2. El sistema de aerosolización de la reivindicación 1, en donde:
la interfaz del paciente (604) está situada entre aproximadamente 1 cm y 8 cm del generador de aerosol (112, 612).
3. El sistema de aerosolización de la reivindicación 1 o la reivindicación 2, en donde:
la porción del flujo de aire es flujo respiratorio y es menor que una cantidad de aire que continúa hasta una rama espiratoria (202, 652) del sistema de respiración.
4. El sistema de aerosolización de acuerdo con cualquiera de las reivindicaciones anteriores, en donde:
el al menos un deflector (622, 626) comprende un primer deflector (622) que define una primera vía respiratoria y un segundo deflector (626) que define una segunda vía respiratoria (624).
5. El sistema de aerosolización de la reivindicación 4, en donde:
la primera vía respiratoria se proporciona en un extremo lateral del primer deflector (622);
la segunda vía respiratoria se proporciona más allá de un borde distal del segundo deflector (626); y
el extremo lateral y el borde distal se extienden en diferentes direcciones de modo que el flujo respiratorio se mueve en múltiples direcciones para pasar el primer deflector (622) y el segundo deflector (626).
6. El sistema de aerosolización de acuerdo con cualquiera de las reivindicaciones anteriores, en donde:
el dispositivo de aerosolización comprende además un conducto que está configurado para entregar el volumen de medicamento líquido desde el depósito al generador de aerosol (112, 612).
7. El sistema de aerosolización de la reivindicación 6, en donde:
una punta más distal del conducto tiene un diámetro; y
la punta más distal del conducto está colocada a una distancia de la malla que es menor o igual al diámetro.

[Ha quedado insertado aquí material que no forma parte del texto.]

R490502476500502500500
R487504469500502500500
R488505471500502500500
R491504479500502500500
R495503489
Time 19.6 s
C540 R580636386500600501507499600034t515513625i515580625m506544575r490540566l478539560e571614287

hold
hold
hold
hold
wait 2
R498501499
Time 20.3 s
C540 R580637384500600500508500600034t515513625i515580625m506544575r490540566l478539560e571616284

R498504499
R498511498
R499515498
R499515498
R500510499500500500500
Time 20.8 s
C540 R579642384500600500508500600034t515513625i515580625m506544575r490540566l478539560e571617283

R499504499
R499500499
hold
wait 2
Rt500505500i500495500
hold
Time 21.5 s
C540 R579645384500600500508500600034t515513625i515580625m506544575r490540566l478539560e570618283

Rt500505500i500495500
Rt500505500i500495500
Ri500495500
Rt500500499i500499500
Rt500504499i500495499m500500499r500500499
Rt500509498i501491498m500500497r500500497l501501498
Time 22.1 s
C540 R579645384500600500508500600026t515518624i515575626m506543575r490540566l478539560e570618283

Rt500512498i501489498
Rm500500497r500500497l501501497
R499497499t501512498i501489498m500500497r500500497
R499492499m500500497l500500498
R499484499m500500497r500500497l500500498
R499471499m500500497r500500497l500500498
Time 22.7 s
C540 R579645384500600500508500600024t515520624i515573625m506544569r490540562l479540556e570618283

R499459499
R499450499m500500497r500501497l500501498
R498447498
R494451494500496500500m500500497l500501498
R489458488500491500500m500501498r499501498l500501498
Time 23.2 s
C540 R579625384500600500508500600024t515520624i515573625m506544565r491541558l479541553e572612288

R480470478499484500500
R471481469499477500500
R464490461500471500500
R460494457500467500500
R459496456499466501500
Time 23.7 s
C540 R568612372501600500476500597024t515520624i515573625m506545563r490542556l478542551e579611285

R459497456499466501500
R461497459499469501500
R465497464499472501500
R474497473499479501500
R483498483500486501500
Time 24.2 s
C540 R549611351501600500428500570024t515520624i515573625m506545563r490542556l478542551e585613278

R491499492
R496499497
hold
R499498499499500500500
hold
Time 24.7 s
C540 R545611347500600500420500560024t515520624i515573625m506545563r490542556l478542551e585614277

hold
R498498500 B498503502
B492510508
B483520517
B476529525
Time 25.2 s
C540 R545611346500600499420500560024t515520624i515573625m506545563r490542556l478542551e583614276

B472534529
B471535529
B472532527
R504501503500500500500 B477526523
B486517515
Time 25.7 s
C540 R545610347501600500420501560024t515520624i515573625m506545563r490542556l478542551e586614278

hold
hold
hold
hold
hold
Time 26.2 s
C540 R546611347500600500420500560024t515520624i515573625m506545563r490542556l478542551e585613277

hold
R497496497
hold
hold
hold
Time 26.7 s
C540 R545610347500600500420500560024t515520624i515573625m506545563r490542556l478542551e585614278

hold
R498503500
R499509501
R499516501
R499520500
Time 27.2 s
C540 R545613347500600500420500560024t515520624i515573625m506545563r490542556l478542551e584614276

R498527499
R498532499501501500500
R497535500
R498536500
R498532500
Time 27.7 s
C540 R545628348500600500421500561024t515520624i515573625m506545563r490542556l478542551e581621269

8. El sistema de aerosolización de acuerdo con cualquiera de las reivindicaciones anteriores, en donde:
la sincronización de la aerosolización del volumen de medicamento comprende aerosolizar una porción del volumen de medicamento dentro de al menos una porción de un primer 50 %-80 % de cada una de un número sucesivo de inhalaciones de modo que se proporcione aire de arrastre dentro de al menos una porción del 20 % final de cada una del número sucesivo de inhalaciones.
9. El sistema de aerosolización de acuerdo con cualquiera de las reivindicaciones anteriores, en donde:
el al menos sensor de respiración (1708) comprende una cápsula de sensor de respiración (1600) interconectada con el abdomen del paciente.
10. El sistema de aerosolización de acuerdo con cualquiera de las reivindicaciones anteriores, en donde:
el controlador (812) es extraíble del dispositivo de aerosolización (100).
11. El sistema de aerosolización de acuerdo con cualquiera de las reivindicaciones anteriores, en donde:
el dispositivo de aerosolización (100) es configurado para aerosolizar y administrar partículas en aerosol del medicamento mientras la interfaz del paciente está orientada en cada una de una posición hacia abajo, una posición hacía el lado y una posición hacia arriba.
12. El sistema de aerosolización de acuerdo con cualquiera de las reivindicaciones anteriores, que comprende además:
una línea de alimentación (806) que está configurada para suministrar el volumen del medicamento desde una fuente al depósito.
13. El sistema de aerosolización de acuerdo con cualquiera de las reivindicaciones anteriores, en donde:
la interfaz del paciente comprende gafas nasales (5560) o una máscara nasal.
14. El sistema de aerosolización de acuerdo con cualquiera de las reivindicaciones anteriores, en donde:
el medicamento comprende un tensioactivo.